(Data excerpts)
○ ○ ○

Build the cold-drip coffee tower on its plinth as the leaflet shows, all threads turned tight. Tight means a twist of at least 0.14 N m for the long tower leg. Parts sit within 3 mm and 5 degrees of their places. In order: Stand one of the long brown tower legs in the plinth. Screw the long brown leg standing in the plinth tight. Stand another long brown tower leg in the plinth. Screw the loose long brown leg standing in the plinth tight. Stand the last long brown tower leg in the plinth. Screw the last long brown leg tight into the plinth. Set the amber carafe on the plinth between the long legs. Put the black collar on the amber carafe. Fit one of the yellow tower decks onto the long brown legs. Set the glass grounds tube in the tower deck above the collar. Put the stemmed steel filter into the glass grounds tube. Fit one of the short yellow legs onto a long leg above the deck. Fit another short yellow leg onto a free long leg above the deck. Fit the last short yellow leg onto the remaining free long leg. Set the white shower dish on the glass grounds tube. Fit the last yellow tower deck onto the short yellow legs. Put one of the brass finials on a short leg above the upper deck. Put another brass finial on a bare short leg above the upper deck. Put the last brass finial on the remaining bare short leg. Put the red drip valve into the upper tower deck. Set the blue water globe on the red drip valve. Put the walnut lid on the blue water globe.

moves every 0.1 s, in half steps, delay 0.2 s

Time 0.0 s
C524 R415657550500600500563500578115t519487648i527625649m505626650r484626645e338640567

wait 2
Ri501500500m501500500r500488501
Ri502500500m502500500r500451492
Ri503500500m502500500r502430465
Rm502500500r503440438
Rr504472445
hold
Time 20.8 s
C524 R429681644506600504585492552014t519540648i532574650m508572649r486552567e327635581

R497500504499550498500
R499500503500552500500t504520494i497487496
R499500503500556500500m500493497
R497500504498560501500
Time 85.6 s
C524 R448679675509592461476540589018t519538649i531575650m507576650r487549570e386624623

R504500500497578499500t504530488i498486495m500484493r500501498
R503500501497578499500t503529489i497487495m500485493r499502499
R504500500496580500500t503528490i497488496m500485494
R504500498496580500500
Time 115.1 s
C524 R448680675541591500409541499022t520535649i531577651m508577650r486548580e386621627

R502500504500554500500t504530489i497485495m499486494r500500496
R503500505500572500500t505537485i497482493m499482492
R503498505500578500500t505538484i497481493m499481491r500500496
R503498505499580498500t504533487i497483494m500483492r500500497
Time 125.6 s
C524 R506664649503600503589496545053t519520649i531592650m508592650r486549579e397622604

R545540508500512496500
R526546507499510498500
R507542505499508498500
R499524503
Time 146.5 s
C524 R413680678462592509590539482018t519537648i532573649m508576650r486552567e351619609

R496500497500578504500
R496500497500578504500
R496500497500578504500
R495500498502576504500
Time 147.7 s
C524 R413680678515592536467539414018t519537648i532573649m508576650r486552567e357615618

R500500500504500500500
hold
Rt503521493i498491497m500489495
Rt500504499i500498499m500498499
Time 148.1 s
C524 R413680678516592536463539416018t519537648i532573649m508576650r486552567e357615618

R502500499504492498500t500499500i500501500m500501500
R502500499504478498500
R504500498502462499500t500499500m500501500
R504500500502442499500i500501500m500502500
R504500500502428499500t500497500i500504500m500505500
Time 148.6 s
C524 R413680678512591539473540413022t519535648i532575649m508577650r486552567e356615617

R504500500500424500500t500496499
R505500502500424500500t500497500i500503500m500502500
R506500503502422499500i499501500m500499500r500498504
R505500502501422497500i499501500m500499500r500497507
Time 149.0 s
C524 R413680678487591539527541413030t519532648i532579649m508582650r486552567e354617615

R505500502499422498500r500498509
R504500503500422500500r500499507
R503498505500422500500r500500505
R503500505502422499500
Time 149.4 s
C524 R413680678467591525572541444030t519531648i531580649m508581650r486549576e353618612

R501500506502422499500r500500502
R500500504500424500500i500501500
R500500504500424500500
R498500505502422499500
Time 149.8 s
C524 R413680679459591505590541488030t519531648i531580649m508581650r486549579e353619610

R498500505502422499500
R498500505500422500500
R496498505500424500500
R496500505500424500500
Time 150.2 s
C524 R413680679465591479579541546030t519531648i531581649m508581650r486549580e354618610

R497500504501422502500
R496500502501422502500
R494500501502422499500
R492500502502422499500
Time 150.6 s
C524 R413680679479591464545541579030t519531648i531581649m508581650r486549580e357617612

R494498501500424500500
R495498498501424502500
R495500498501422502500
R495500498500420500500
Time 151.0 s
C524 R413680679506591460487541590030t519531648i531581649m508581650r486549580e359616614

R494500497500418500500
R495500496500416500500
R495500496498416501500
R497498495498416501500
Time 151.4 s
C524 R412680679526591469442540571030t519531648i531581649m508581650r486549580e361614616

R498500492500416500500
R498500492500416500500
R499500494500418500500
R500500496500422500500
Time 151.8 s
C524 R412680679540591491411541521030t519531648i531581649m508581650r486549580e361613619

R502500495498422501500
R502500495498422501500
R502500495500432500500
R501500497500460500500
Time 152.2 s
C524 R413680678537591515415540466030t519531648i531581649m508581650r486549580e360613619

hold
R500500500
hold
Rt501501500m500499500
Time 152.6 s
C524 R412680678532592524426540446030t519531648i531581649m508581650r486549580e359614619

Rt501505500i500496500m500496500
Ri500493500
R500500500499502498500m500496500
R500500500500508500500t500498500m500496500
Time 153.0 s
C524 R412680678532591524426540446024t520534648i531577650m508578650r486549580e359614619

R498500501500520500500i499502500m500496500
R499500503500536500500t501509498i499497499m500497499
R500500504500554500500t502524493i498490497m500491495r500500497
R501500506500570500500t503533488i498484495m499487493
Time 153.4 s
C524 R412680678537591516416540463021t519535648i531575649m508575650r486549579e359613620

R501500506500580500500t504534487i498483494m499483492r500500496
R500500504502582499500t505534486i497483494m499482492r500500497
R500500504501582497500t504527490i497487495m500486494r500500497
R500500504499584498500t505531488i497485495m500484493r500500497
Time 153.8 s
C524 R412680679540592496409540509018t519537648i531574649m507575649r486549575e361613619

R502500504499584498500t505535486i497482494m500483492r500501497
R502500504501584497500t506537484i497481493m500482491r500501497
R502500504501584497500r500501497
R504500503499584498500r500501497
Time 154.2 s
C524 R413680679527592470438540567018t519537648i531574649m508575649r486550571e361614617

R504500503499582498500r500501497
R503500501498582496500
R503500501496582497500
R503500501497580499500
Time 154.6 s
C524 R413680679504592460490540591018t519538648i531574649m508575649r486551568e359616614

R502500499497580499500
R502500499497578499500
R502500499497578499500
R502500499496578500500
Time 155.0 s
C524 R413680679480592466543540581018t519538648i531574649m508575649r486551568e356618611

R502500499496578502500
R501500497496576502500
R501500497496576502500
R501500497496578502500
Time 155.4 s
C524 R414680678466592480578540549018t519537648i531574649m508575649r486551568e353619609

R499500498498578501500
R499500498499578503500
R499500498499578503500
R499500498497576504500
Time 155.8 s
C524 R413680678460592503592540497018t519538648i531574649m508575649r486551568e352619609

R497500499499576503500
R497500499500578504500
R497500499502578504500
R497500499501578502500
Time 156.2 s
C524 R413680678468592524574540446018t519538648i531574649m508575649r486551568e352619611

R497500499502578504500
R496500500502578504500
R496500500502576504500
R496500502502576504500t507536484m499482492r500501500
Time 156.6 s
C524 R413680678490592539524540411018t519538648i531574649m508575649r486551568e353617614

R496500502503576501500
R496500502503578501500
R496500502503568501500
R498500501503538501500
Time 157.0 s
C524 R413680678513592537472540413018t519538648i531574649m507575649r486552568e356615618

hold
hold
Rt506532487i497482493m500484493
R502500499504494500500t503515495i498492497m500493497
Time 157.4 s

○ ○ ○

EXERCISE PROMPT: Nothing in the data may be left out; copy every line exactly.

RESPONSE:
Build the cold-drip coffee tower on its plinth as the leaflet shows, all threads turned tight. Tight means a twist of at least 0.14 N m for the long tower leg. Parts sit within 3 mm and 5 degrees of their places. In order: Stand one of the long brown tower legs in the plinth. Screw the long brown leg standing in the plinth tight. Stand another long brown tower leg in the plinth. Screw the loose long brown leg standing in the plinth tight. Stand the last long brown tower leg in the plinth. Screw the last long brown leg tight into the plinth. Set the amber carafe on the plinth between the long legs. Put the black collar on the amber carafe. Fit one of the yellow tower decks onto the long brown legs. Set the glass grounds tube in the tower deck above the collar. Put the stemmed steel filter into the glass grounds tube. Fit one of the short yellow legs onto a long leg above the deck. Fit another short yellow leg onto a free long leg above the deck. Fit the last short yellow leg onto the remaining free long leg. Set the white shower dish on the glass grounds tube. Fit the last yellow tower deck onto the short yellow legs. Put one of the brass finials on a short leg above the upper deck. Put another brass finial on a bare short leg above the upper deck. Put the last brass finial on the remaining bare short leg. Put the red drip valve into the upper tower deck. Set the blue water globe on the red drip valve. Put the walnut lid on the blue water globe.

moves every 0.1 s, in half steps, delay 0.2 s

Time 0.0 s
C524 R415657550500600500563500578115t519487648i527625649m505626650r484626645e338640567

wait 2
Ri501500500m501500500r500488501
Ri502500500m502500500r500451492
Ri503500500m502500500r502430465
Rm502500500r503440438
Rr504472445
hold
Time 20.8 s
C524 R429681644506600504585492552014t519540648i532574650m508572649r486552567e327635581

R497500504499550498500
R499500503500552500500t504520494i497487496
R499500503500556500500m500493497
R497500504498560501500
Time 85.6 s
C524 R448679675509592461476540589018t519538649i531575650m507576650r487549570e386624623

R504500500497578499500t504530488i498486495m500484493r500501498
R503500501497578499500t503529489i497487495m500485493r499502499
R504500500496580500500t503528490i497488496m500485494
R504500498496580500500
Time 115.1 s
C524 R448680675541591500409541499022t520535649i531577651m508577650r486548580e386621627

R502500504500554500500t504530489i497485495m499486494r500500496
R503500505500572500500t505537485i497482493m499482492
R503498505500578500500t505538484i497481493m499481491r500500496
R503498505499580498500t504533487i497483494m500483492r500500497
Time 125.6 s
C524 R506664649503600503589496545053t519520649i531592650m508592650r486549579e397622604

R545540508500512496500
R526546507499510498500
R507542505499508498500
R499524503
Time 146.5 s
C524 R413680678462592509590539482018t519537648i532573649m508576650r486552567e351619609

R496500497500578504500
R496500497500578504500
R496500497500578504500
R495500498502576504500
Time 147.7 s
C524 R413680678515592536467539414018t519537648i532573649m508576650r486552567e357615618

R500500500504500500500
hold
Rt503521493i498491497m500489495
Rt500504499i500498499m500498499
Time 148.1 s
C524 R413680678516592536463539416018t519537648i532573649m508576650r486552567e357615618

R502500499504492498500t500499500i500501500m500501500
R502500499504478498500
R504500498502462499500t500499500m500501500
R504500500502442499500i500501500m500502500
R504500500502428499500t500497500i500504500m500505500
Time 148.6 s
C524 R413680678512591539473540413022t519535648i532575649m508577650r486552567e356615617

R504500500500424500500t500496499
R505500502500424500500t500497500i500503500m500502500
R506500503502422499500i499501500m500499500r500498504
R505500502501422497500i499501500m500499500r500497507
Time 149.0 s
C524 R413680678487591539527541413030t519532648i532579649m508582650r486552567e354617615

R505500502499422498500r500498509
R504500503500422500500r500499507
R503498505500422500500r500500505
R503500505502422499500
Time 149.4 s
C524 R413680678467591525572541444030t519531648i531580649m508581650r486549576e353618612

R501500506502422499500r500500502
R500500504500424500500i500501500
R500500504500424500500
R498500505502422499500
Time 149.8 s
C524 R413680679459591505590541488030t519531648i531580649m508581650r486549579e353619610

R498500505502422499500
R498500505500422500500
R496498505500424500500
R496500505500424500500
Time 150.2 s
C524 R413680679465591479579541546030t519531648i531581649m508581650r486549580e354618610

R497500504501422502500
R496500502501422502500
R494500501502422499500
R492500502502422499500
Time 150.6 s
C524 R413680679479591464545541579030t519531648i531581649m508581650r486549580e357617612

R494498501500424500500
R495498498501424502500
R495500498501422502500
R495500498500420500500
Time 151.0 s
C524 R413680679506591460487541590030t519531648i531581649m508581650r486549580e359616614

R494500497500418500500
R495500496500416500500
R495500496498416501500
R497498495498416501500
Time 151.4 s
C524 R412680679526591469442540571030t519531648i531581649m508581650r486549580e361614616

R498500492500416500500
R498500492500416500500
R499500494500418500500
R500500496500422500500
Time 151.8 s
C524 R412680679540591491411541521030t519531648i531581649m508581650r486549580e361613619

R502500495498422501500
R502500495498422501500
R502500495500432500500
R501500497500460500500
Time 152.2 s
C524 R413680678537591515415540466030t519531648i531581649m508581650r486549580e360613619

hold
R500500500
hold
Rt501501500m500499500
Time 152.6 s
C524 R412680678532592524426540446030t519531648i531581649m508581650r486549580e359614619

Rt501505500i500496500m500496500
Ri500493500
R500500500499502498500m500496500
R500500500500508500500t500498500m500496500
Time 153.0 s
C524 R412680678532591524426540446024t520534648i531577650m508578650r486549580e359614619

R498500501500520500500i499502500m500496500
R499500503500536500500t501509498i499497499m500497499
R500500504500554500500t502524493i498490497m500491495r500500497
R501500506500570500500t503533488i498484495m499487493
Time 153.4 s
C524 R412680678537591516416540463021t519535648i531575649m508575650r486549579e359613620

R501500506500580500500t504534487i498483494m499483492r500500496
R500500504502582499500t505534486i497483494m499482492r500500497
R500500504501582497500t504527490i497487495m500486494r500500497
R500500504499584498500t505531488i497485495m500484493r500500497
Time 153.8 s
C524 R412680679540592496409540509018t519537648i531574649m507575649r486549575e361613619

R502500504499584498500t505535486i497482494m500483492r500501497
R502500504501584497500t506537484i497481493m500482491r500501497
R502500504501584497500r500501497
R504500503499584498500r500501497
Time 154.2 s
C524 R413680679527592470438540567018t519537648i531574649m508575649r486550571e361614617

R504500503499582498500r500501497
R503500501498582496500
R503500501496582497500
R503500501497580499500
Time 154.6 s
C524 R413680679504592460490540591018t519538648i531574649m508575649r486551568e359616614

R502500499497580499500
R502500499497578499500
R502500499497578499500
R502500499496578500500
Time 155.0 s
C524 R413680679480592466543540581018t519538648i531574649m508575649r486551568e356618611

R502500499496578502500
R501500497496576502500
R501500497496576502500
R501500497496578502500
Time 155.4 s
C524 R414680678466592480578540549018t519537648i531574649m508575649r486551568e353619609

R499500498498578501500
R499500498499578503500
R499500498499578503500
R499500498497576504500
Time 155.8 s
C524 R413680678460592503592540497018t519538648i531574649m508575649r486551568e352619609

R497500499499576503500
R497500499500578504500
R497500499502578504500
R497500499501578502500
Time 156.2 s
C524 R413680678468592524574540446018t519538648i531574649m508575649r486551568e352619611

R497500499502578504500
R496500500502578504500
R496500500502576504500
R496500502502576504500t507536484m499482492r500501500
Time 156.6 s
C524 R413680678490592539524540411018t519538648i531574649m508575649r486551568e353617614

R496500502503576501500
R496500502503578501500
R496500502503568501500
R498500501503538501500
Time 157.0 s
C524 R413680678513592537472540413018t519538648i531574649m507575649r486552568e356615618

hold
hold
Rt506532487i497482493m500484493
R502500499504494500500t503515495i498492497m500493497
Time 157.4 s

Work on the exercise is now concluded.